L’ospedale ha ricevuto persone che hanno sofferto di asfissia di fumo e polvere il giorno del presunto attacco, ha detto Muwaffak Nasrim, un paramedico che stava lavorando in pronto soccorso.

Il panico visto nel filmato fornito dai White Helmets è stato causato principalmente da persone che gridavano sul presunto uso di armi chimiche, afferma Nasrim, che ha assistito alle scene caotiche. Nessun paziente, tuttavia, ha mostrato sintomi di esposizione ad armi chimiche.

Ahmad Saur, un paramedico di emergenza con la Mezzaluna Rossa siriana, ha detto che il reparto in cui stava lavorando non ha ricevuto alcun paziente esposto ad armi chimiche il giorno del presunto incidente o dopo di esso. Tutti i pazienti avevano bisogno di cure mediche generali o di aiuto con ferite, ha detto. Saur ha detto ai giornalisti che è venuto a parlare all’Aia, indipendentemente dalla Mezzaluna Rossa, e che stava testimoniando liberamente e senza alcuna pressione.

Un reporter ha chiesto cosa sarebbe successo ai testimoni oculari e se “si sarebbero fermati in Europa per testimoniare”.

“Torniamo a casa e non vediamo alcun problema. La situazione è molto meglio ora. Siamo residenti a Douma, come molti altri “, ha detto Hassan Ayoun, un medico del dipartimento di emergenza.

Sei dei testimoni di Douma portati all’Aia sono già stati intervistati dagli esperti tecnici dell’OPCW, ha dichiarato il rappresentante permanente della Russia presso l’OPCW, Aleksandr Shulgin.

“Anche gli altri erano pronti, ma gli esperti si attengono alle loro stesse linee guida. Hanno scelto sei persone, hanno parlato con loro e hanno detto che erano “completamente soddisfatti” del loro account e non avevano ulteriori domande “, ha rivelato Shulgin. Ha aggiunto che le accuse di “alcuni paesi occidentali” in vista del briefing che Mosca e Damasco stavano cercando di “nascondere” i testimoni degli esperti dell’OPCW non hanno regalato acqua.

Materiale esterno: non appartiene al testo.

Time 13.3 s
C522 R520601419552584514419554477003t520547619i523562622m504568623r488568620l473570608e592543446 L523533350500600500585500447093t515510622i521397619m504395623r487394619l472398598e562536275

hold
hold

Il presunto incidente chimico è stato supportato solo dai video e dai social media di White Helmets da gruppi legati ai militanti, ma gli Stati Uniti, il Regno Unito e la Francia hanno giudicato sufficienti prove che hanno effettivamente avuto luogo e lanciato una serie di attacchi punitivi contro la Siria il 14 aprile, conclusasi in un nulla di fatto, probabilmente per accordi intercorsi tra i due stati (Russia e U.S.A.). Gli Stati Uniti e i loro alleati avevano accusato il presidente siriano Bashar Assad di aver eseguito “l’attacco”, senza fornire alcuna prova della loro richiesta. In particolare, l’attacco di risposta statunitense è arrivato alcune ore prima che il gruppo di ricerca dei fatti dell’OPCW arrivasse a Douma per determinare se le armi chimiche fossero state utilizzate in quei luoghi.

Fortunatamente i raid di risposta non hanno colpito nessun civile seppur sono andati a segno su obiettivi (presumibilmente concordati tra i due stati) che i mandanti dell’attacco di risposta hanno reputato sufficienti per considerare conclusa la vicenda.